The missing piece on Linux isn't the model, it's the integration: a daemon that captures mic audio, runs STT with hidden latency (streaming partial results), and injects text as keyboard input. sherpa-onnx (https://github.com/k2-fsa/sherpa-onnx) supports Linux and has streaming STT, it might be the best starting point for what your after.

We're focused on Apple Silicon for now but broader platform support is on the roadmap.

New comment by sanchitmonga22 in "Launch HN: RunAnywhere (YC W26) – Faster AI Inference on Apple Silicon"

sanchitmonga22 — Wed, 11 Mar 2026 02:03:45 +0000

This is a great idea. A virtual audio device that sits in the path of any audio stream and provides live transcription, that would be huge for video conferencing, lectures, podcasts.

MetalRT's STT numbers make this feasible: 70 seconds of audio transcribed in 101ms means you could process audio chunks in real-time with massive headroom. The latency would be imperceptible.

We haven't built this yet but it's a compelling use case. CoreAudio supports virtual audio devices (aggregate devices) that could pipe audio through the pipeline. If anyone in this thread has experience building macOS audio HAL plugins and wants to collaborate, we're very open to contributions, RCLI is MIT.

New comment by sanchitmonga22 in "Launch HN: RunAnywhere (YC W26) – Faster AI Inference on Apple Silicon"

sanchitmonga22 — Wed, 11 Mar 2026 02:02:29 +0000

This is exactly the problem we're trying to solve. The models themselves have gotten surprisingly capable at small sizes, Qwen3.5 4B with 262K context, LFM2 1.2B for fast tool calling, but the inference infrastructure hasn't kept up.

When people say "local AI is too slow," they usually mean the engine is too slow, not the model. A 4B model at 186 tok/s (MetalRT on M4 Max) feels genuinely responsive for interactive chat. The same model at 87 tok/s (llama.cpp) feels sluggish.
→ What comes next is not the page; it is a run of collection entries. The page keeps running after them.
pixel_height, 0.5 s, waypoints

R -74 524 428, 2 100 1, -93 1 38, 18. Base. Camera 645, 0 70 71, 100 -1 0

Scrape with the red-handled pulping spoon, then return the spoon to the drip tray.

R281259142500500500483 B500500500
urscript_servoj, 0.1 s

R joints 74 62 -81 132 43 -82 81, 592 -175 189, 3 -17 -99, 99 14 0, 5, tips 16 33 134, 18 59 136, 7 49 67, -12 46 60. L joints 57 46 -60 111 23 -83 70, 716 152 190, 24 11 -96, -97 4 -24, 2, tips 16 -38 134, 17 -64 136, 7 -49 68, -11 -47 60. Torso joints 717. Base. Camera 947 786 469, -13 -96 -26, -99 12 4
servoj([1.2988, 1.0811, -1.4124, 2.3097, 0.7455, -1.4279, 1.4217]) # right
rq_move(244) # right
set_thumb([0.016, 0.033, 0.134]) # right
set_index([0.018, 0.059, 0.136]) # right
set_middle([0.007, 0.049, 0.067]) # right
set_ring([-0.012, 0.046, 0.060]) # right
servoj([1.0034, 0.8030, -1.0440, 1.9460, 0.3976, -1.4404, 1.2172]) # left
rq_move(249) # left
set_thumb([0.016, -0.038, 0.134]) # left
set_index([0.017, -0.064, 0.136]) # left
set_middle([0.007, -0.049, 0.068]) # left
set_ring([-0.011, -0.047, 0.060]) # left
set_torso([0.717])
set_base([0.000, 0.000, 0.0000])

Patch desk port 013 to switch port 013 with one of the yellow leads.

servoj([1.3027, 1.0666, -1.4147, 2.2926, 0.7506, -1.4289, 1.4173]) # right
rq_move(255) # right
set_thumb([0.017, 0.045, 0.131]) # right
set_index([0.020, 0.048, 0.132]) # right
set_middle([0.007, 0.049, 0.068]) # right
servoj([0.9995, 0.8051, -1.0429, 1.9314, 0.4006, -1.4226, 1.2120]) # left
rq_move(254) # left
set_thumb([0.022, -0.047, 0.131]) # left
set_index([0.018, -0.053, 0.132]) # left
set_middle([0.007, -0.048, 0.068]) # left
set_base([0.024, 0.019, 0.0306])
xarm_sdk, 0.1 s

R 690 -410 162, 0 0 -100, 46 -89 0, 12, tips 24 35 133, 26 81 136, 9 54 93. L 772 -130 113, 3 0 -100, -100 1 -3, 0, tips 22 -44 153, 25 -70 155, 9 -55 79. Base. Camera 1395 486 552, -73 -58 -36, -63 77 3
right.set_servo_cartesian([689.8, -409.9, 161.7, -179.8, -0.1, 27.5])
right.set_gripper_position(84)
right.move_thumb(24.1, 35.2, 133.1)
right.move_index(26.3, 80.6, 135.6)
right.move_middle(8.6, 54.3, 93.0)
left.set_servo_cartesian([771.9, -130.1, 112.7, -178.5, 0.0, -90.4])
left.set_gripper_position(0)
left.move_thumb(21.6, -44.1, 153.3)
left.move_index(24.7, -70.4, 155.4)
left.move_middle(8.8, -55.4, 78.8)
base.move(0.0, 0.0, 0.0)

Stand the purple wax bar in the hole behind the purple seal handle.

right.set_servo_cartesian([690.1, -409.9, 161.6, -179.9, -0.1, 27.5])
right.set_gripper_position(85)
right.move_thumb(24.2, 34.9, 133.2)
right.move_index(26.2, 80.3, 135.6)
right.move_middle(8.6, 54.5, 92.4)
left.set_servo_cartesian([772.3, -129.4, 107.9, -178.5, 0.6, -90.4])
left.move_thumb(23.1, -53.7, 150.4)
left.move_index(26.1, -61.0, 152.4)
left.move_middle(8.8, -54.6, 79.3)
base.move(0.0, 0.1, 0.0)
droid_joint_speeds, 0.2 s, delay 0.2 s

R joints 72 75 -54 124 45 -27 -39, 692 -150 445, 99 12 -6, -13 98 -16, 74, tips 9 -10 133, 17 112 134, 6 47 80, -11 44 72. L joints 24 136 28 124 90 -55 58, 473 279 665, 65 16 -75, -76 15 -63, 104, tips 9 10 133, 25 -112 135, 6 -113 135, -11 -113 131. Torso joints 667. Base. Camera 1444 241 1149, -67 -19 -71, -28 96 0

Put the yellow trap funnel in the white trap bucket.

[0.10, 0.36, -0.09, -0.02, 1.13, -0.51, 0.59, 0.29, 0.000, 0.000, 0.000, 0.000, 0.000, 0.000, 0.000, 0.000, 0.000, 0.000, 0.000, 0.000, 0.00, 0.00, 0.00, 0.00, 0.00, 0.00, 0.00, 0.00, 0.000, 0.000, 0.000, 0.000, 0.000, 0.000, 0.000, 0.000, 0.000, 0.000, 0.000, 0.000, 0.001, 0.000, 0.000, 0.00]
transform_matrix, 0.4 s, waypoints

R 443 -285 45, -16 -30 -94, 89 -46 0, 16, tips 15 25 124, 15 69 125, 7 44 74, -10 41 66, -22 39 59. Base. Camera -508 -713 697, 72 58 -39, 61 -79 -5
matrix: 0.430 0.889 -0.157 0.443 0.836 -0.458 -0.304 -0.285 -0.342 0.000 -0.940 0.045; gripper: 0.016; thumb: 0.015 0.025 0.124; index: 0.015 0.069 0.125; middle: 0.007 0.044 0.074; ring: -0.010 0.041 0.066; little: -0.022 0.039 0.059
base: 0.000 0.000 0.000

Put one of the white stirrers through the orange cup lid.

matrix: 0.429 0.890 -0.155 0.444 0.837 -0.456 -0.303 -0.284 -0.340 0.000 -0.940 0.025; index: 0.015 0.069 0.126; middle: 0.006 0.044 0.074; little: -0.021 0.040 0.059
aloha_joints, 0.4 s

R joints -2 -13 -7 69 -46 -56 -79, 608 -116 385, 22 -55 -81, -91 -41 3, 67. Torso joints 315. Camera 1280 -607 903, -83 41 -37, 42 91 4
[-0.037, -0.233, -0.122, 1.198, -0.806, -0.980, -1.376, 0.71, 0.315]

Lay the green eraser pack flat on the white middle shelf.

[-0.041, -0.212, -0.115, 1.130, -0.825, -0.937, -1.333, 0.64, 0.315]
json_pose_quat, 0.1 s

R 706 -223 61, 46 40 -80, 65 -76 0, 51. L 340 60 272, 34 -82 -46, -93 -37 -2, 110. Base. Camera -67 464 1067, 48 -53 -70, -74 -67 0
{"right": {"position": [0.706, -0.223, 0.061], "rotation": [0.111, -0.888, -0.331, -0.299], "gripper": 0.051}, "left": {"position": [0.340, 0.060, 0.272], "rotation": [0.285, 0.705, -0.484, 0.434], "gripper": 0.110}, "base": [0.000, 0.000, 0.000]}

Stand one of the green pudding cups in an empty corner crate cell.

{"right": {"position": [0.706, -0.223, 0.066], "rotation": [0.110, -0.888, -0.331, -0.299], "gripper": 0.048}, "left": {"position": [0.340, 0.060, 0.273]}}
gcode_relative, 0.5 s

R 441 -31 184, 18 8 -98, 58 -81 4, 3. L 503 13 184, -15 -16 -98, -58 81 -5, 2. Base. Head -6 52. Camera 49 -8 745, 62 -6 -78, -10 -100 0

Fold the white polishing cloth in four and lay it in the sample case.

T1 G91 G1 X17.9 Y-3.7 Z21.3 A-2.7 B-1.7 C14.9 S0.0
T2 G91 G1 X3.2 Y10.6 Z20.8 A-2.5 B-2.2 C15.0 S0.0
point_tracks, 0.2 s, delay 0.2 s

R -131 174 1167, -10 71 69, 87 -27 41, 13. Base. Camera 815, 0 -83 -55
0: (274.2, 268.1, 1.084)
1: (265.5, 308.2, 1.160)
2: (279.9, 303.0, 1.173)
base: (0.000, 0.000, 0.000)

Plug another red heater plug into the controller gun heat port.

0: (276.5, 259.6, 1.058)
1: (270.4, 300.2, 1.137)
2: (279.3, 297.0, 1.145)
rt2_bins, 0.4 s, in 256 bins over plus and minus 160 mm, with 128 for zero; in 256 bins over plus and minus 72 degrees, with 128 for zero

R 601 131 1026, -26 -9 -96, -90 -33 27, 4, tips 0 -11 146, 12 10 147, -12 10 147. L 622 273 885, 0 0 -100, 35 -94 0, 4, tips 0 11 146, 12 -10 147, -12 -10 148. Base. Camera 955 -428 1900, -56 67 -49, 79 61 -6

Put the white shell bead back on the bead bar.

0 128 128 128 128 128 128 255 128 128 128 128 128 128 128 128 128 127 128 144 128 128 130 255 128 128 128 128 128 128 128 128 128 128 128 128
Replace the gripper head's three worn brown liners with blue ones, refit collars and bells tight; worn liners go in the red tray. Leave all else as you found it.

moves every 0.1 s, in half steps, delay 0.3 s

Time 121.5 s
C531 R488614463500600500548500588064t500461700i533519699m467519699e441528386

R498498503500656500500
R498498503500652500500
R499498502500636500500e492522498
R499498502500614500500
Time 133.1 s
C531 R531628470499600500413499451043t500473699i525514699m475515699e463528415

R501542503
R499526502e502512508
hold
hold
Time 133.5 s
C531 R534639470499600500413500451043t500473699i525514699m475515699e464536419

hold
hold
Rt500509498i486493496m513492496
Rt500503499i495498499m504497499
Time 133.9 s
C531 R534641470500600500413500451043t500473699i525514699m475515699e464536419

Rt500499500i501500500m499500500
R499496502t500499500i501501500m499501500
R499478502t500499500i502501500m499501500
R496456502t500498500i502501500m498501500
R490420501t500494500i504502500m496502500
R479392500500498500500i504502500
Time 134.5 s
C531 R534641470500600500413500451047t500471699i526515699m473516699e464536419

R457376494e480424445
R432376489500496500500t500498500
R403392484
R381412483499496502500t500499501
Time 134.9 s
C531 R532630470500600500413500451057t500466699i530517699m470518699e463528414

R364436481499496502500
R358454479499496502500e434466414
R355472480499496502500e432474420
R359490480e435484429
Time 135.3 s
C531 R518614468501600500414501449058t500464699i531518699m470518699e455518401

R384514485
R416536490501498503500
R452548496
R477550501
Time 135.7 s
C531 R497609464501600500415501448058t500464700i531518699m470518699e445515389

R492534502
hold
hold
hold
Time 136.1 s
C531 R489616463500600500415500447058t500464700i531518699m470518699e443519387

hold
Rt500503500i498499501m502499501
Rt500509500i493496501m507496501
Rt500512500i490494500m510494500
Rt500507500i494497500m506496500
Same weights, same quality, 2x the speed, that's a usability cliff.

We think the gap between cloud and on-device inference is a infrastructure problem, not a model problem. That's what we're working on.

New comment by sanchitmonga22 in "Launch HN: RunAnywhere (YC W26) – Faster AI Inference on Apple Silicon"

sanchitmonga22 — Wed, 11 Mar 2026 02:01:13 +0000

The default TTS voice (Piper) is a lightweight model optimized for speed over quality. It's fast but yeah, it doesn't sound great.

If you install Kokoro TTS (rcli models > TTS section), the voice quality is dramatically better, it's a neural TTS model with 28 different voices. MetalRT synthesizes Kokoro at 178ms for short responses, so you don't pay a speed penalty for the upgrade.

We should probably make Kokoro the default or atleast make the upgrade path more obvious in the first-run experience. Fair feedback.

New comment by sanchitmonga22 in "Launch HN: RunAnywhere (YC W26) – Faster AI Inference on Apple Silicon"

sanchitmonga22 — Wed, 11 Mar 2026 02:00:01 +0000

Fair criticism. The action executed on the LLM side but didn't translate to the correct macOS action, the model hallucinated success instead of routing to the open_url tool.

This is a known limitation with small LLMs (0.6B-1.2B) doing tool calling. They sometimes confuse "I know what you want" with "I did it." Upgrading to a larger model improves tool-calling accuracy significantly.

We're also working on verification, having the pipeline confirm the action actually succeeded before reporting back. Thats a fair expectation and we should meet it.

New comment by sanchitmonga22 in "Launch HN: RunAnywhere (YC W26) – Faster AI Inference on Apple Silicon"

sanchitmonga22 — Wed, 11 Mar 2026 01:59:03 +0000

Thanks for trying it and for filing the bug, we're looking into the homebrew install issue.

On unsloth quants: agreed, they're consistently better bit-for-bit. Adding broader quantization format support (including unsloth's approach) is on the roadmap. Right now MetalRT works with MLX 4-bit files and GGUF Q4_K_M, we want to expand that.

On the grounding issue ("navigate to google.com" not actually navigating): you're right, that's a gap. The "open_url" action exists but the LLM doesn't always route to it correctly, especially with compound commands. Small models (0.6B-1.2B) have limited tool-calling accuracy, upgrading to Qwen3.5 4B via rcli upgrade-llm helps significantly. We're also improving the action routing prompts.

Appreciate the detailed feedback, this is exactly what we need.